JPMorgan: Every Investor Class Is Now All-In Stocks

Courtesy of ZeroHedge. View original post here.

A funny thing happened as the so-called experts were looking for signs of retail euphoria (and repeatedly were unable to find it): everyone got all-in equities… and not just retail investors and US households, but mutual funds, hedge funds, pensions, systematic, and sovereign wealth funds.

As JPMorgan calculated when looking at the equity positioning of the main types of investors, “allocations are near historical highs, not leaving much room for further increases.” How historic?

Starting with retail investors one can notice that margin debt (measured as percentage of market capitalization) is at its highest point ever, which includes the 2000 tech bubble episode. The percentage of US household wealth in equities is in its 94th percentile and above its 2007 peak, but slightly below 2000 levels. Sovereign wealth funds and US mutual funds are also near record levels. Pension Fund allocations appear to be in the 88% percentile, although there is some uncertainty around this number in adjusting for private asset and HF holdings. Global Hedge Funds’ allocation (as measured by equity beta) are also near record highs, and Equity Hedge funds’ allocation in their 93rd percentile (since 2005).

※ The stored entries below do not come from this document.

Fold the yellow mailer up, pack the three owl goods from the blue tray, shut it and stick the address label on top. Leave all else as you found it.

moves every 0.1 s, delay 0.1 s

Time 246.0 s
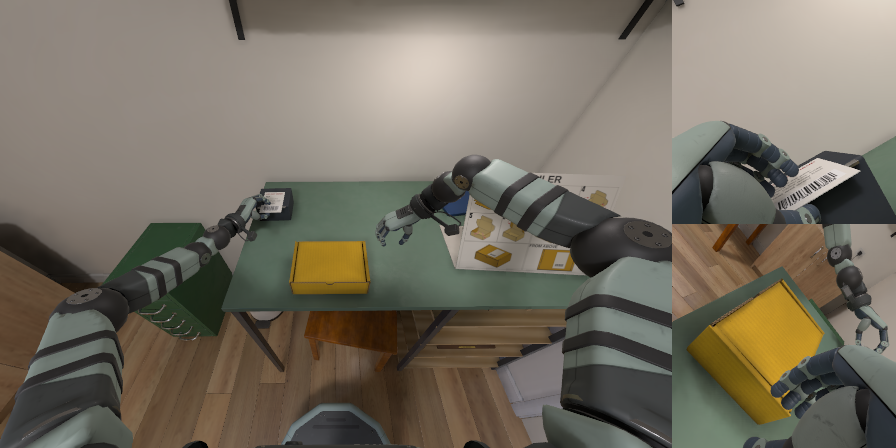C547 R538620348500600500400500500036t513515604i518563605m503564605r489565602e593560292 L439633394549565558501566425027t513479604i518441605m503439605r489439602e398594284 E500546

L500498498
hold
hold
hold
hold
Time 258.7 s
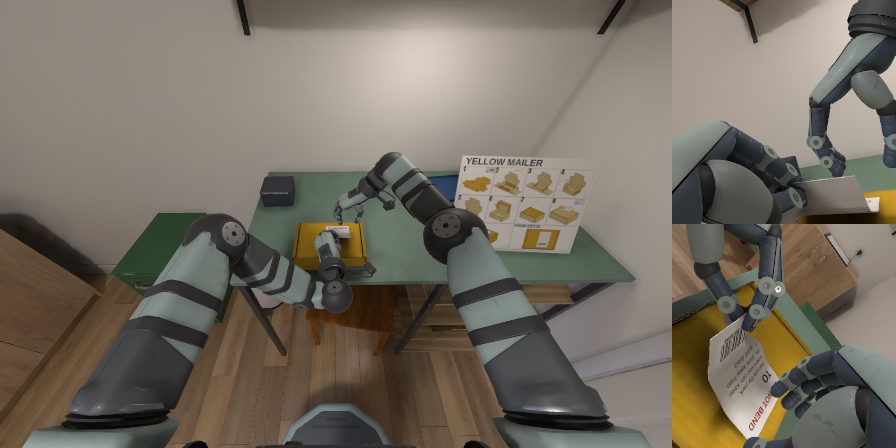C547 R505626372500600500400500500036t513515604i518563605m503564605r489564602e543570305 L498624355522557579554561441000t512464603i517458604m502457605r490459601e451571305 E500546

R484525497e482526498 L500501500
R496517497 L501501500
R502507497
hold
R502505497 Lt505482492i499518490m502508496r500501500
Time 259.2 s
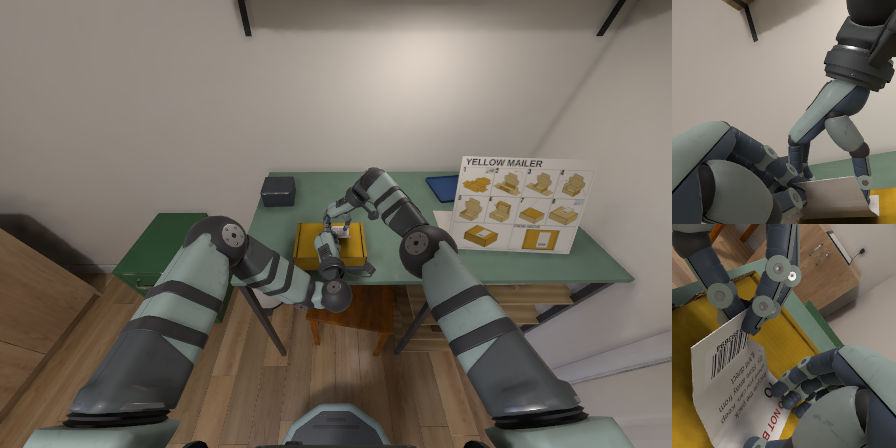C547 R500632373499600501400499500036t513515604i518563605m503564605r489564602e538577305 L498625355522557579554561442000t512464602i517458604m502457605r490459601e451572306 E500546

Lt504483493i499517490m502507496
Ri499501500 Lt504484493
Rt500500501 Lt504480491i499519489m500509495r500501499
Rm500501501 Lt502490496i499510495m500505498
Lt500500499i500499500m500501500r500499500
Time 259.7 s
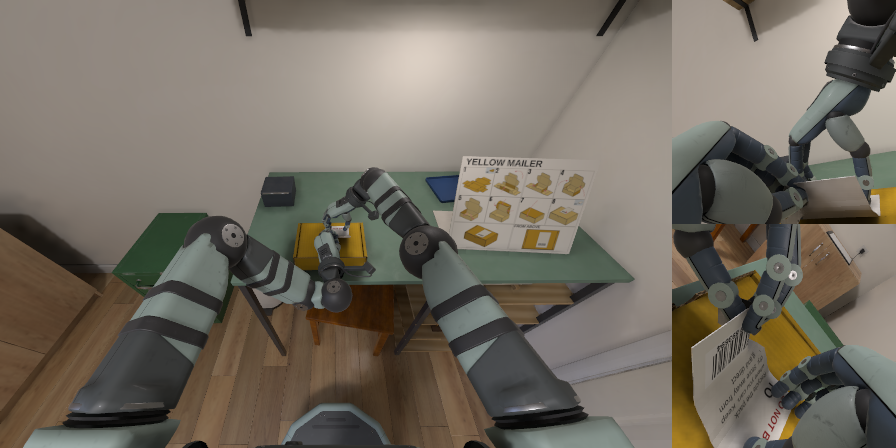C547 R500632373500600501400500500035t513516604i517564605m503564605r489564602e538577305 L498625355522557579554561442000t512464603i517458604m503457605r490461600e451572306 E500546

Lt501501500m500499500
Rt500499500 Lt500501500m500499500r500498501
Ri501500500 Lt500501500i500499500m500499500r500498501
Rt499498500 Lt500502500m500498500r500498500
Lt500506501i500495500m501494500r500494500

Why does this matte? Because with everyone already long stocks, there is no marginal buyer left, or as JPM puts it, “there is only so much the market can rally if equity investors are already near maximal allocations.”

And with increasingly more traders and momentum-chasers shifting away from the manipulated arena of stock trading, and on to cryptocurrencies, one can understand why both commercial and central banks – in addition to Jamie Dimon of course, who is “richer than you äre” only as long as you trade those instruments in which he makes markets – hate the best performing asset class of 2017.